Revitalization group meets Jan. 21 and seeks feedback to better utilize canal in Orleans

By Tom Rivers, Editor Posted 16 January 2020 at 8:18 am

Photo by Tom Rivers: A boater makes a stop in Albion near the Ingersoll Street lift bridge this past July.

ALBION – The second community meeting to gather public input on the Orleans County Canal Corridor Waterfront Revitalization Plan will be at 7 p.m. on Jan. 21 at Hoag Library.

Those in attendance will be provided with updated information on the Canal Corridor Local Waterfront Revitalization Program Plan followed by an open house to review potential projects along the Canal Corridor.

Participants will be able to provide their input on the potential projects that will be provided to the Waterfront Advisory Committee for consideration for inclusion in the final LWRP Plan.

The committee members are representatives from the villages of Albion and Holley, and the towns of Albion, Murray, Gaines, Ridgeway and Shelby. The Village of Medina has developed its own waterfront plan. (The county received a state grant for $62,000 to develop the plan and hired LaBella Associates as a consultant for the project.)

The Jan. 21 meeting at the library on South Main Street is another opportunity for residents and businesses in the community to provide feedback and help plan the future of the Canal Corridor.

About 40 people attended the first open house on Oct. 29, seeking ideas to capitalize on the canal. During that open house, LaBella handed out stickers and asked people to rank their highest priorities along the canal. Red-colored stickers signified the highest priority, with green the second highest, yellow the third highest and blue the fourth highest priority.
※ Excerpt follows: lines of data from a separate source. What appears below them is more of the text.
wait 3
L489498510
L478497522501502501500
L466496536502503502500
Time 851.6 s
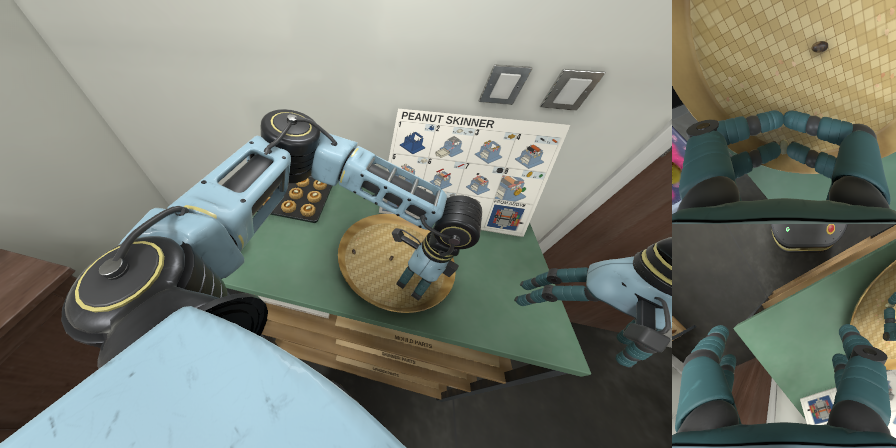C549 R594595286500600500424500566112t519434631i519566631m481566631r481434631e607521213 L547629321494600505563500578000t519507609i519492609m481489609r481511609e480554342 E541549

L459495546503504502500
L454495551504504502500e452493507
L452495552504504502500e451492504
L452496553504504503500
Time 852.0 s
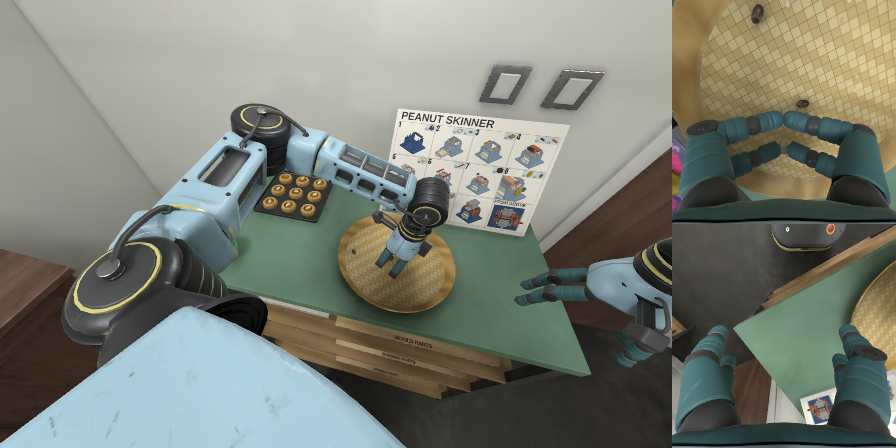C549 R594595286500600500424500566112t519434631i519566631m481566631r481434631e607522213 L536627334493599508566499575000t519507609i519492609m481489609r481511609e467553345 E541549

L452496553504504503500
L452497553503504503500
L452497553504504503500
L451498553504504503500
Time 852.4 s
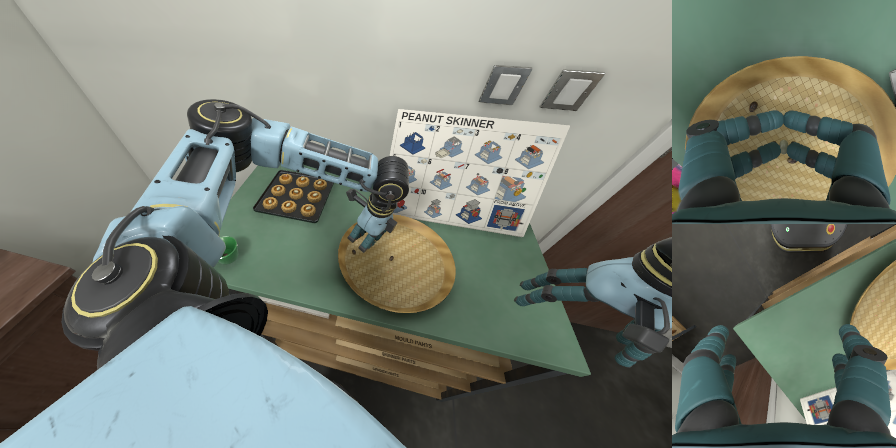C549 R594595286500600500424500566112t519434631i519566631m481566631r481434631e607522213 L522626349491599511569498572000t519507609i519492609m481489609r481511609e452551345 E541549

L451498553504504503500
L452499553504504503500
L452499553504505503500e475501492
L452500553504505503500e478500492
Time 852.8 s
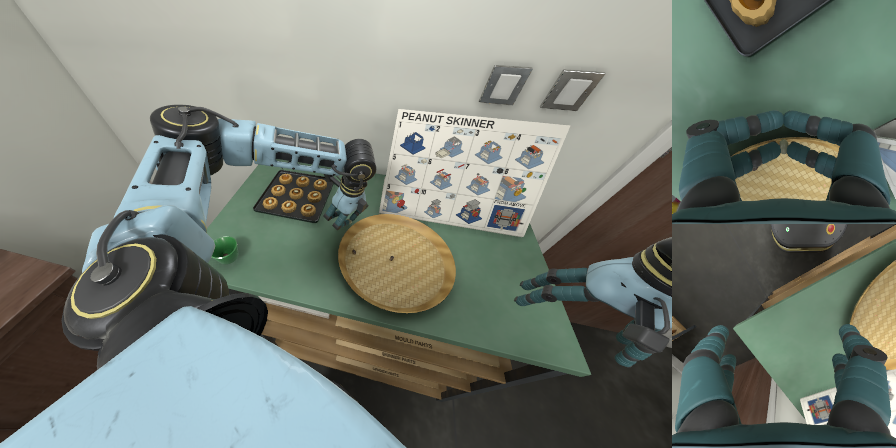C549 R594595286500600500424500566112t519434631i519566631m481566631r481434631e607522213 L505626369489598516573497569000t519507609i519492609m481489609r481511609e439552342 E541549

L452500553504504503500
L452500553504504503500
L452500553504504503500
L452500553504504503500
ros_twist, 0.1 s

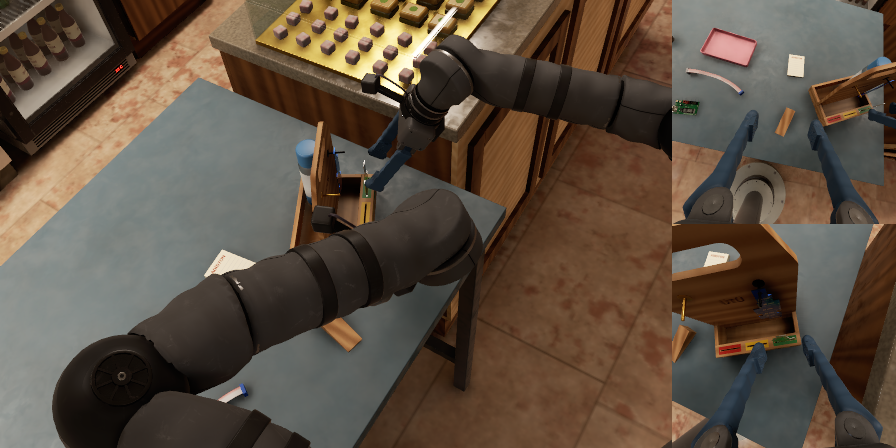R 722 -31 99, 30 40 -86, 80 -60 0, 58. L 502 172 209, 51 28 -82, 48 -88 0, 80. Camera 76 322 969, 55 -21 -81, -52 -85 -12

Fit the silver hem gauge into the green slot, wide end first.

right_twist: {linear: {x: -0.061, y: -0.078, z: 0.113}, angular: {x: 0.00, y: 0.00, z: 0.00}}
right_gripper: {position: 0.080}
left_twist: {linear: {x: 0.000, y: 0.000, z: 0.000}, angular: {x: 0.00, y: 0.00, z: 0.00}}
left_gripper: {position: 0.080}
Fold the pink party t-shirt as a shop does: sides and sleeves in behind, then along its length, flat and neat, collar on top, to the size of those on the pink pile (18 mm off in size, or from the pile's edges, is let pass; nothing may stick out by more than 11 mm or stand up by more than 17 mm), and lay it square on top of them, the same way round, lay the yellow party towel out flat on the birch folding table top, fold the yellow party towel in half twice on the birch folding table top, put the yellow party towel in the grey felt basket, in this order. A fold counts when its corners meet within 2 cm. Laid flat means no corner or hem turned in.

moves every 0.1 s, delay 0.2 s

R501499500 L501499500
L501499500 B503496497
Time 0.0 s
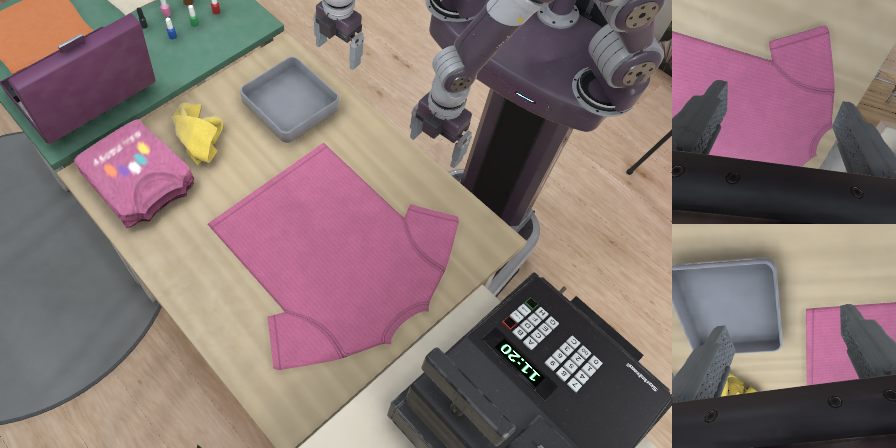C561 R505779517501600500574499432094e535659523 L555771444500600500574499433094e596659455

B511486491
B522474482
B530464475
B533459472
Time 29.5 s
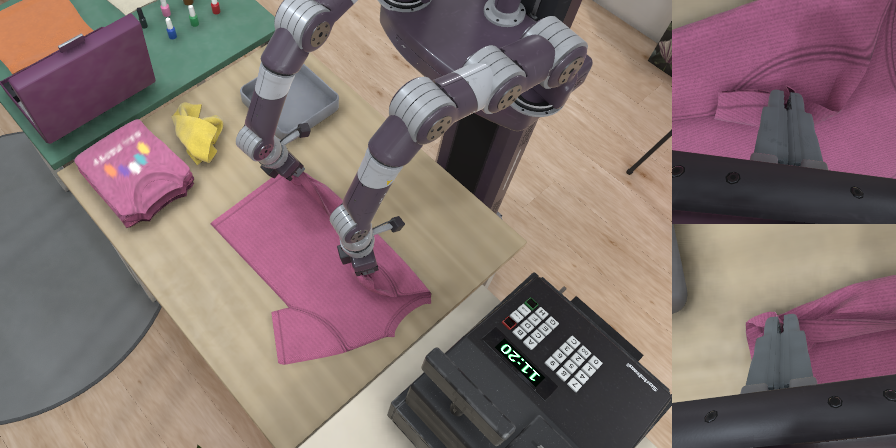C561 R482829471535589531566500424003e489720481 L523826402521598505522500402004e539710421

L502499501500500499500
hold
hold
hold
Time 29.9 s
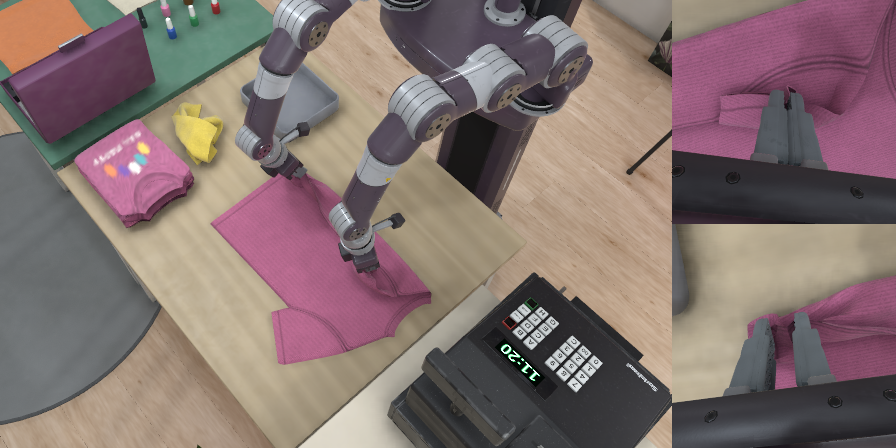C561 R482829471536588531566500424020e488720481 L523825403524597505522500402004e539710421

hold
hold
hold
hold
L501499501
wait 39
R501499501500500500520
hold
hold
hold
Many of the red stickers went by economic development, with a goal to boost investment and job opportunities in the canal communities. That includes a better environment for small businesses in the downtowns, as well as commercial, industrial and agriculture growth.

The farming sector would benefit from continued use of siphoning canal water for irrigation. The canal bridges also need to be strong enough to handle farm equipment, the group said.
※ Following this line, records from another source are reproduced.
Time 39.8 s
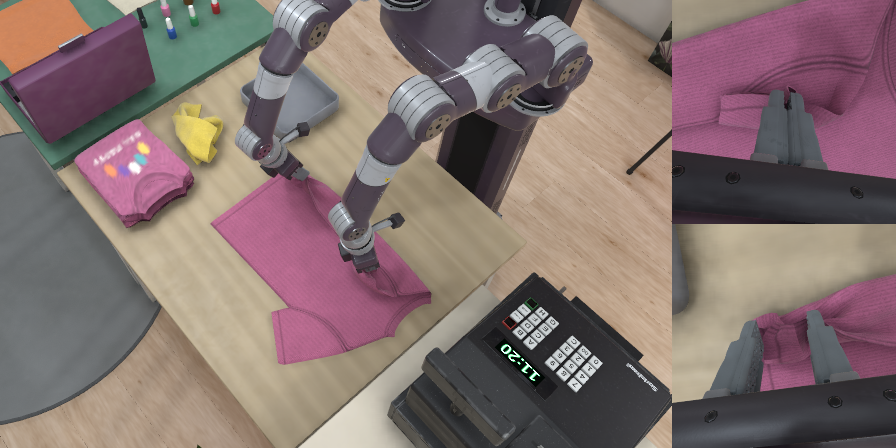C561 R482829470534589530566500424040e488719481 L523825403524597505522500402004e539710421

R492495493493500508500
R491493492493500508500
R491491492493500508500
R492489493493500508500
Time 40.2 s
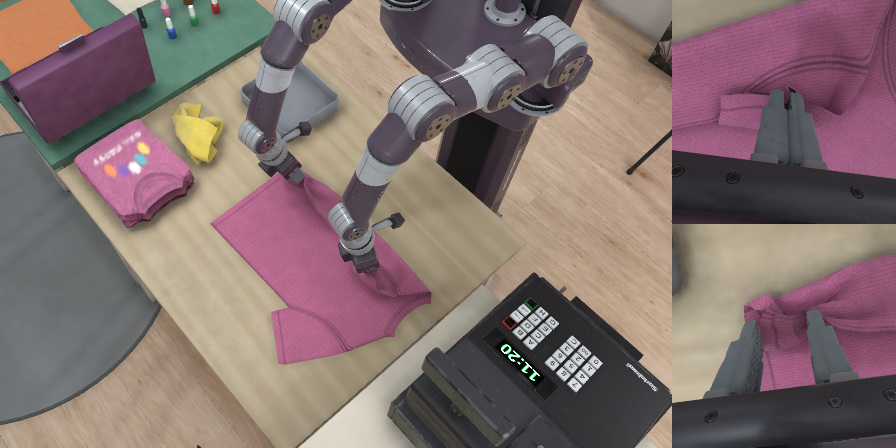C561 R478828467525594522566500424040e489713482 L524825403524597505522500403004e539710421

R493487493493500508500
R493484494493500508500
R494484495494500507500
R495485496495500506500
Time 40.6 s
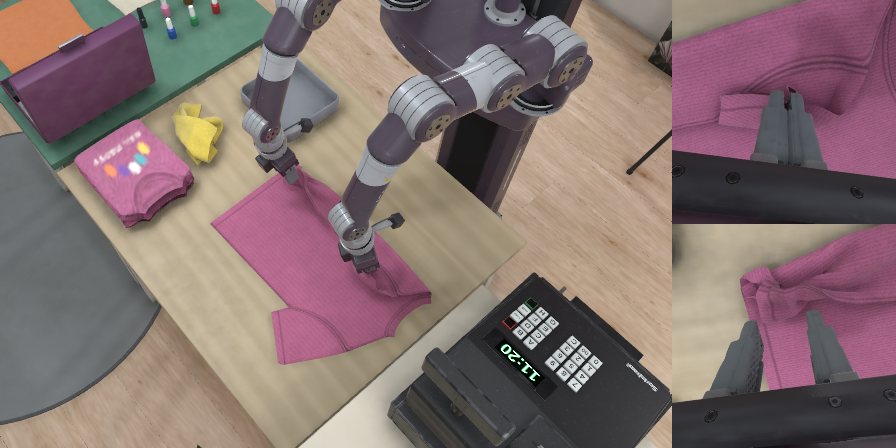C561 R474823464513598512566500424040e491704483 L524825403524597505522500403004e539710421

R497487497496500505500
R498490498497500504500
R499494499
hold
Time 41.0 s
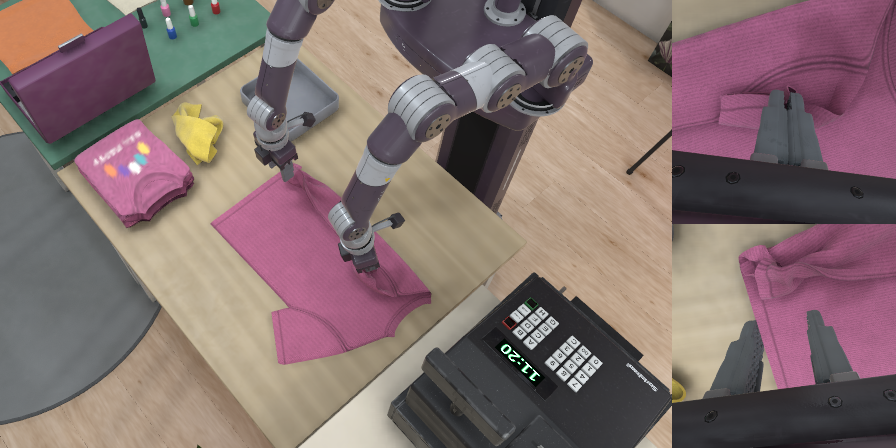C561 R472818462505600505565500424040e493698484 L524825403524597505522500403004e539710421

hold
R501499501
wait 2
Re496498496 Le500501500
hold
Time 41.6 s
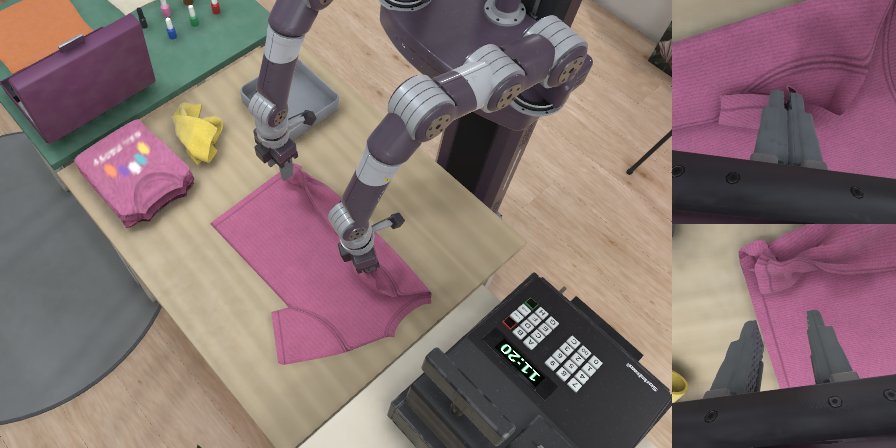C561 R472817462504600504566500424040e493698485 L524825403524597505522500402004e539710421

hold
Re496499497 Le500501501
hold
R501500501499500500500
Top priorities also went to more programs – community events, concerts, races, competitions and historical event celebrations – along the canal.

Some people wanted to see an improved streetscape, with more trees in the downtown, safer cross walks, and signage directing people to services and attractions. The canal towns should also have interpretive panels to better explain local history and the canal’s role in developing the towns.
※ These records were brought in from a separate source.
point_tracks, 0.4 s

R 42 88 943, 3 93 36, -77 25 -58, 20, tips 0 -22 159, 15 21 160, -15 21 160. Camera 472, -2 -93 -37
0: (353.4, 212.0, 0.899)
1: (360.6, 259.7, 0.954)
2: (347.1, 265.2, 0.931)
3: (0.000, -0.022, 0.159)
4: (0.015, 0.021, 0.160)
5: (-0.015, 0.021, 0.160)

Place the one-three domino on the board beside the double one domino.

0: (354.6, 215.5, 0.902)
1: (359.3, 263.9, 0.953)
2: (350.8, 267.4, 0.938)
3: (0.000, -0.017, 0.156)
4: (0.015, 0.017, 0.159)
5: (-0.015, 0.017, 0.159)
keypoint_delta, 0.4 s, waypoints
The group also favors having distance markers on the towpath, to inform cyclists, boaters and other users how close they are to a town.

Adam Johnson, owner of 39 Problems in Albion, sees opportunities to use the canal in the winter, because there is some water that remains. Johnson said it could be used for ice skating and other winter sports. There also should be more launches along the canal for people with kayaks, he said.

The committee members are trying to prioritize projects and develop an action plan.